Quels antidépresseurs méritent plus d'attention
Les tricycliques sont la classe avec les preuves les plus cohérentes sur cet effet. Quelques exemples : l'amitriptyline, la nortriptyline et l'imipramine. Ils ont une action anticholinergique, ce qui réduit la production de sueur et la sueur est le principal mécanisme du corps pour perdre de la chaleur. De plus, ils peuvent diminuer la sensation de soif, faisant que la personne se réhydrate moins sans s'en rendre compte.
Les inhibiteurs de la recapture de la sérotonine et de la norадrénaline (IRSN), comme la venlafaxine et la desvenlafaxine, sont associés à une augmentation de la transpiration, ce qui semble être l'opposé du problème précédent, mais apporte également un risque : une transpiration excessive sans remplacement adéquat de liquide peut entraîner une déshydratation et, dans de rares cas, une chute dangereuse du sodium dans le sang, un risque qui s'intensifie justement les jours chauds.
Les inhibiteurs sélectifs de la recapture de la sérotonine (ISRS) — fluoxétine, sertraline, escitalopram, paroxétine, sont les plus utilisés actuellement. Leur relation avec la thermorégulation est encore moins étudiée et moins comprise que celle des tricycliques, mais certains rapports cliniques et chercheurs indiquent qu'ils peuvent aussi interférer, même si de manière plus discrète.
Cela signifie-t-il que le médicament « cesse de fonctionner » quand il fait chaud ?
Non. La chaleur ne réduit pas l'effet thérapeutique de l'antidépresseur sur l'humeur. Ce qui peut se produire est que l'organisme ait plus de mal à se refroidir, ce qui augmente le risque de déshydratation, d'épuisement par la chaleur et, dans les cas extrêmes, d'insolation, une condition grave qui peut nécessiter une prise en charge d'urgence.
Par conséquent, interrompre le médicament de sa propre initiative en pensant « éviter ce problème » n'est pas la solution et peut apporter des préjudices plus importants au traitement. La démarche est d'ajuster les soins en matière d'hydratation et d'exposition au soleil, toujours en conversation avec la personne qui suit le traitement.

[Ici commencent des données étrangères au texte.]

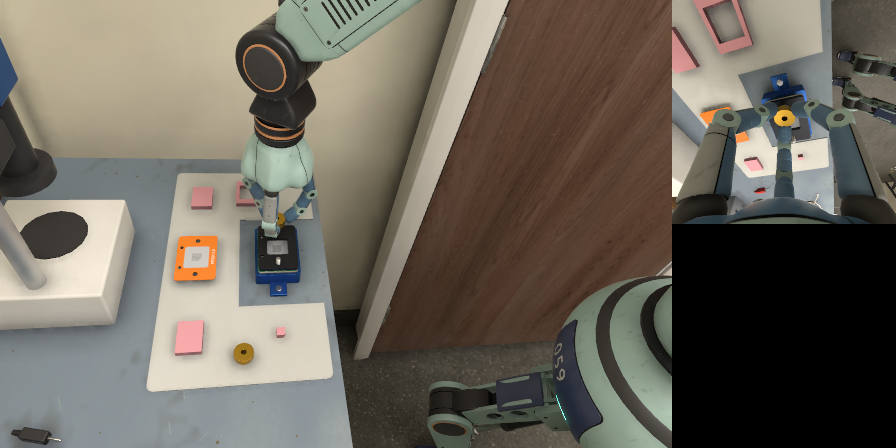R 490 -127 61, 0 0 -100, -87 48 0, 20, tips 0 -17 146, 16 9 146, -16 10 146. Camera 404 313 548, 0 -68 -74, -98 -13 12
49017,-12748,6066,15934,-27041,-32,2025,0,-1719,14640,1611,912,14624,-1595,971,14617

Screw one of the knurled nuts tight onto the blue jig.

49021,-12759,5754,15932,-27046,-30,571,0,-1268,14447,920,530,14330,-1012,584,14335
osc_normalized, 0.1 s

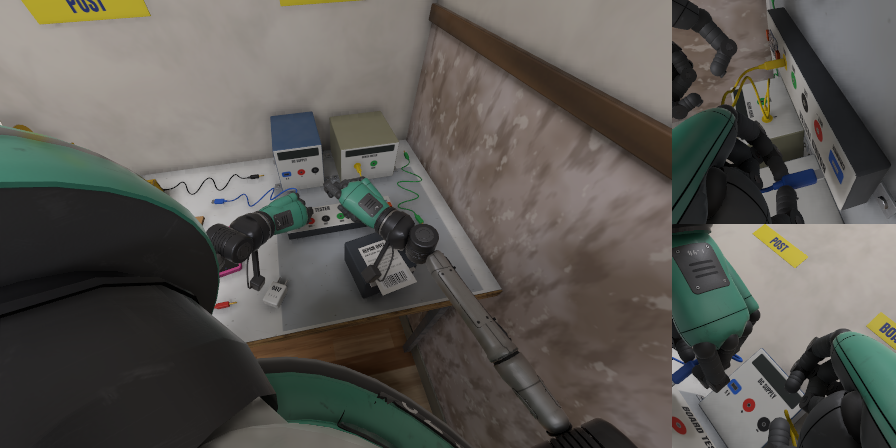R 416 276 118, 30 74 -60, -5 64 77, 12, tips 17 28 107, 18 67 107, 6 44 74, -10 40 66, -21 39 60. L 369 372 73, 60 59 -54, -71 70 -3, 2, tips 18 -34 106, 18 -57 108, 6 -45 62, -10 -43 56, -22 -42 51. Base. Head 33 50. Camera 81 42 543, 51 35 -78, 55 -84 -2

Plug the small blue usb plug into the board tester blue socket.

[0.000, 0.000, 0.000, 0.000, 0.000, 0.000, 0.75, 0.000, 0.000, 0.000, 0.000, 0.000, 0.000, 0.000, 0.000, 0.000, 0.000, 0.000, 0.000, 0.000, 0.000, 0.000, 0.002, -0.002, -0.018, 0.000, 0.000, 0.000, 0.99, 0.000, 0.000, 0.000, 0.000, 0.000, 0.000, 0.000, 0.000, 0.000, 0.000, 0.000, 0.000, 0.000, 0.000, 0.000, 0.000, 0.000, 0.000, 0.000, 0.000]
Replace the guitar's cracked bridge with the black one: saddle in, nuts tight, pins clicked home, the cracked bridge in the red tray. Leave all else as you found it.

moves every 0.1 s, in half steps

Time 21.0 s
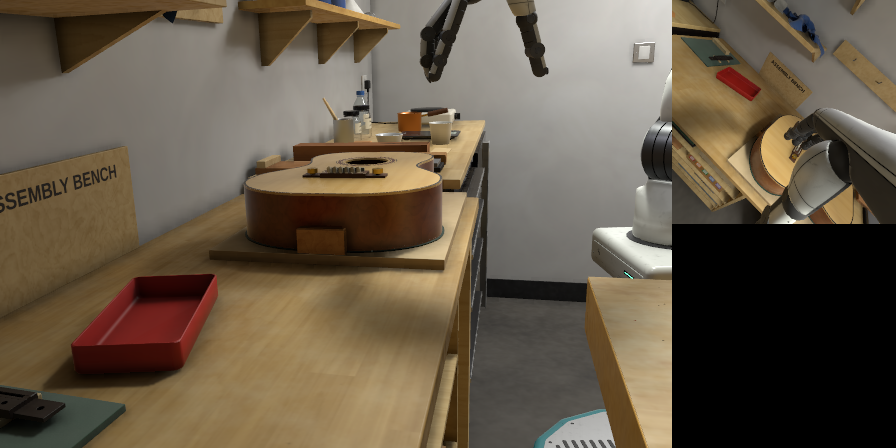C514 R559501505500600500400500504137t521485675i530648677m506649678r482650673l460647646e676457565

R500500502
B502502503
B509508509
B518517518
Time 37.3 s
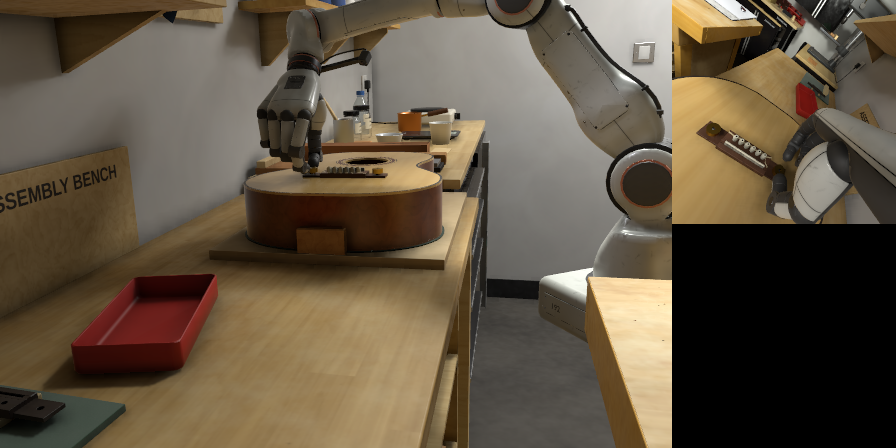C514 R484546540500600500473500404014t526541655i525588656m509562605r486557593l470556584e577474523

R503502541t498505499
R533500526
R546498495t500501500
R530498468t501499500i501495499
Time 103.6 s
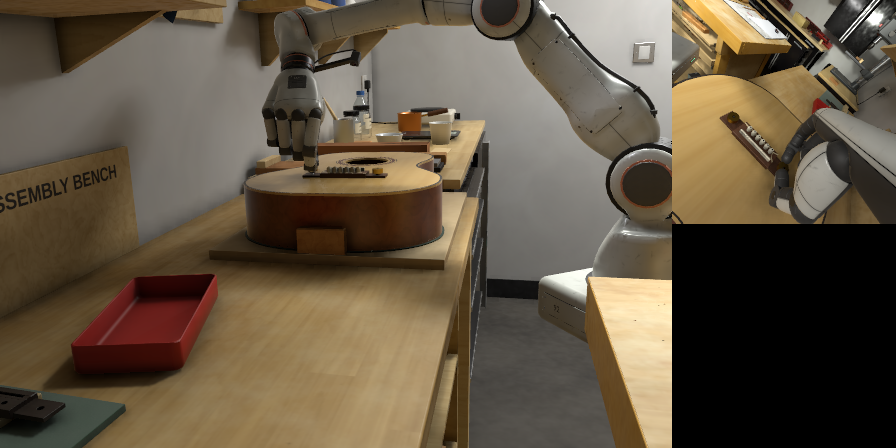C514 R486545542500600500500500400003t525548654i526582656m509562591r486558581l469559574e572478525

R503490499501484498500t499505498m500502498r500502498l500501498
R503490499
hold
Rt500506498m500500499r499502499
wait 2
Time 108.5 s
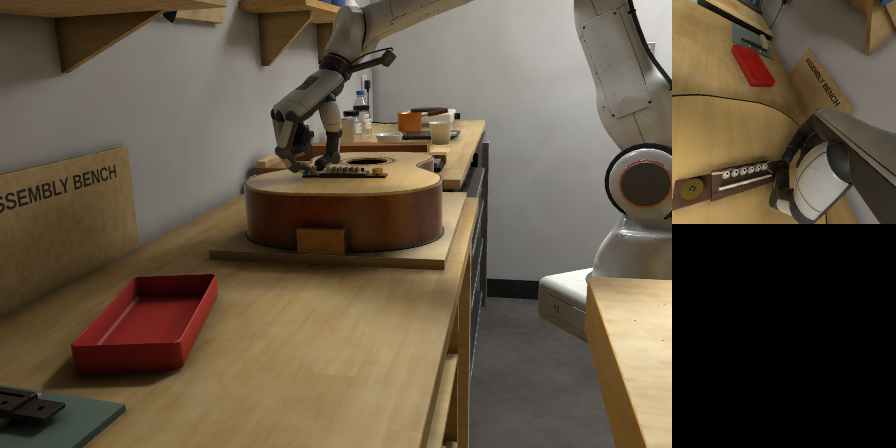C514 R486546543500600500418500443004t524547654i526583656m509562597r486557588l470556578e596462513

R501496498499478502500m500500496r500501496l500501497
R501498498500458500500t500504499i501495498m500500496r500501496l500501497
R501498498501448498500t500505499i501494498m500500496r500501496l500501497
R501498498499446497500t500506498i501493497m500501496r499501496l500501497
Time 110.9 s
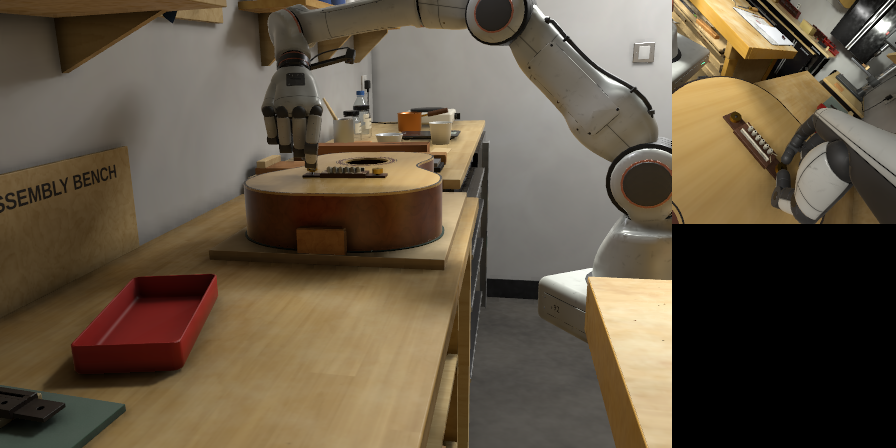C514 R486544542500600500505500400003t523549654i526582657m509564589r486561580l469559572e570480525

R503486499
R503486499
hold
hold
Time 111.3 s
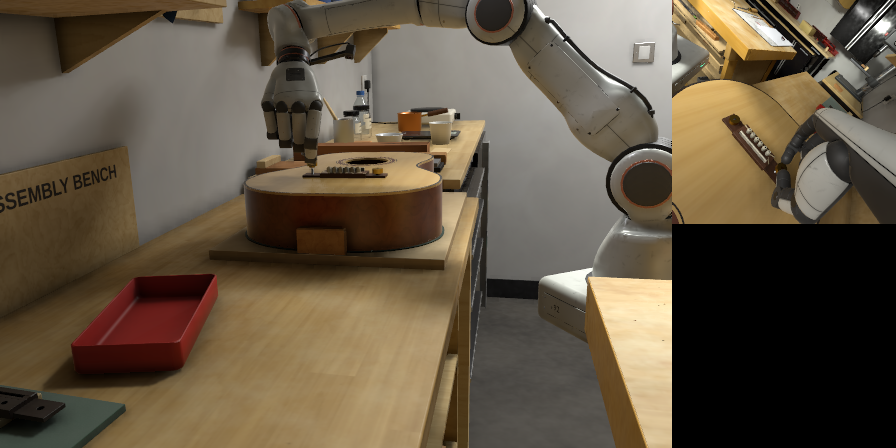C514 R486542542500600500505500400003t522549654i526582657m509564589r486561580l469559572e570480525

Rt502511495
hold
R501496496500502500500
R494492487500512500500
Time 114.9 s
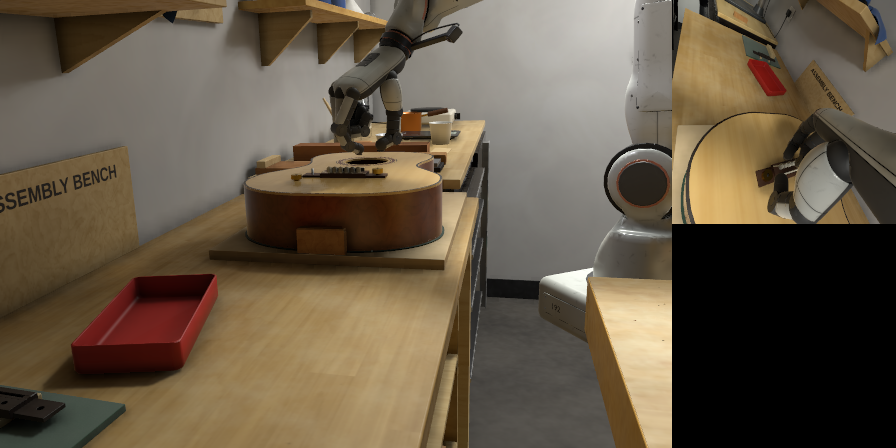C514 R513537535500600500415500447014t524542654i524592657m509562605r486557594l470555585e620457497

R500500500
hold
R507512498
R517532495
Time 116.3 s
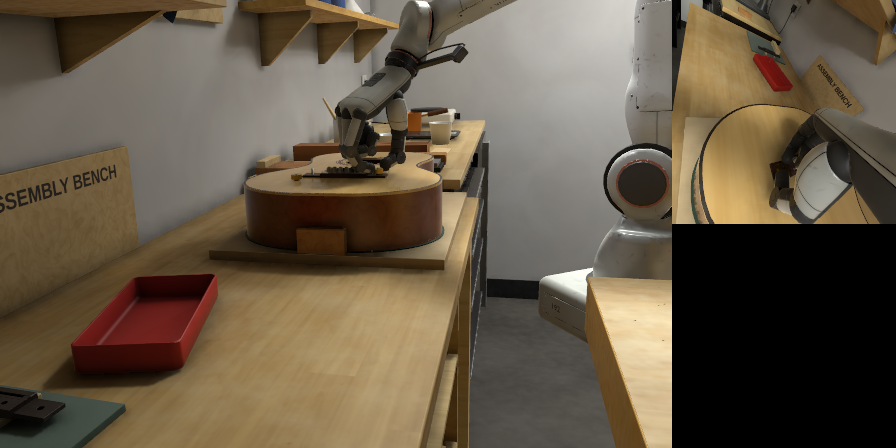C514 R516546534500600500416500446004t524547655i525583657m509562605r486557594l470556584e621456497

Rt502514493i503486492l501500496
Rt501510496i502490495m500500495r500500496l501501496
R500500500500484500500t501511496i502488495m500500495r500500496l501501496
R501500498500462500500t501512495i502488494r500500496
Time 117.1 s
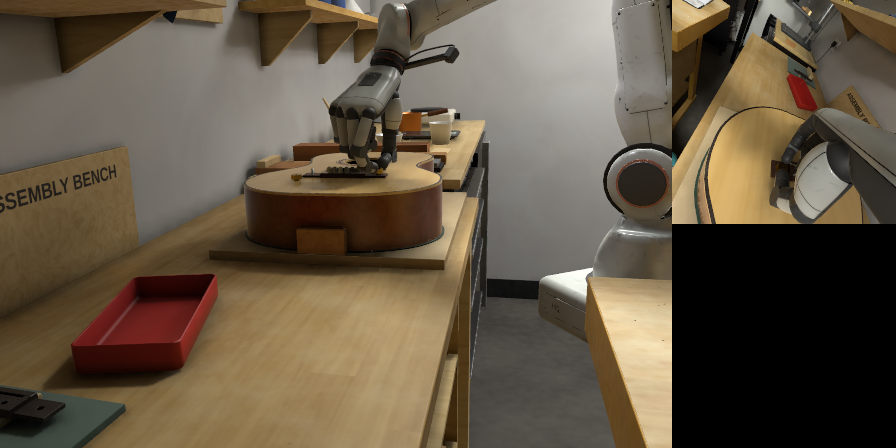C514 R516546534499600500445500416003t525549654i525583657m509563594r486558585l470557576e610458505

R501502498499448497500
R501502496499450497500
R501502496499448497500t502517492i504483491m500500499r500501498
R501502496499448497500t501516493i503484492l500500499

Signaux d'alerte à surveiller
- Une transpiration excessive inhabituelle ou, au contraire, une absence de transpiration même par très chaud
- Vertiges, maux de tête, fatigue inhabituelle
- Palpitations ou baisse de la pression artérielle
- Confusion mentale, nausée ou vomissements par très chaud
Si l'un de ces signaux apparaît, notamment lors d'une exposition à la chaleur ou d'une activité physique au soleil, chercher l'ombre, se réhydrater et consulter un médecin est la démarche la plus sûre.
Que faire en pratique
- Maintenir une hydratation constante, pas seulement quand on a soif
- Éviter une exposition prolongée au soleil aux heures les plus chaudes
- Redoubler d'attention les jours de chaleur extrême, en particulier lors d'activités physiques en plein air
- Parler ouvertement à la personne qui a prescrit l'antidépresseur de tout symptôme nouveau lié à la chaleur
- Ne jamais ajuster la dose ou arrêter le médicament de sa propre initiative
Un mot sur la science ici
Il est important d'être honnête : pour les tricycliques, la preuve de l'impact sur la régulation de la température du corps est bien établie. En revanche, pour les ISRS, les plus utilisés aujourd'hui, la relation est encore en cours d'étude et n'est pas totalement comprise par la science. Cela n'invalide pas la préoccupation, cela renforce seulement que la prudence et le bon sens valent plus que l'alarme.
Ce contenu a un caractère exclusivement éducatif et ne remplace pas une consultation médicale individualisée. Chaque personne réagit différemment aux médicaments, et seul un professionnel qui connaît votre historique peut vous conseiller sur les ajustements du traitement. En cas de symptômes liés à la chaleur pendant l'utilisation d'antidépresseurs, consultez un professionnel de santé.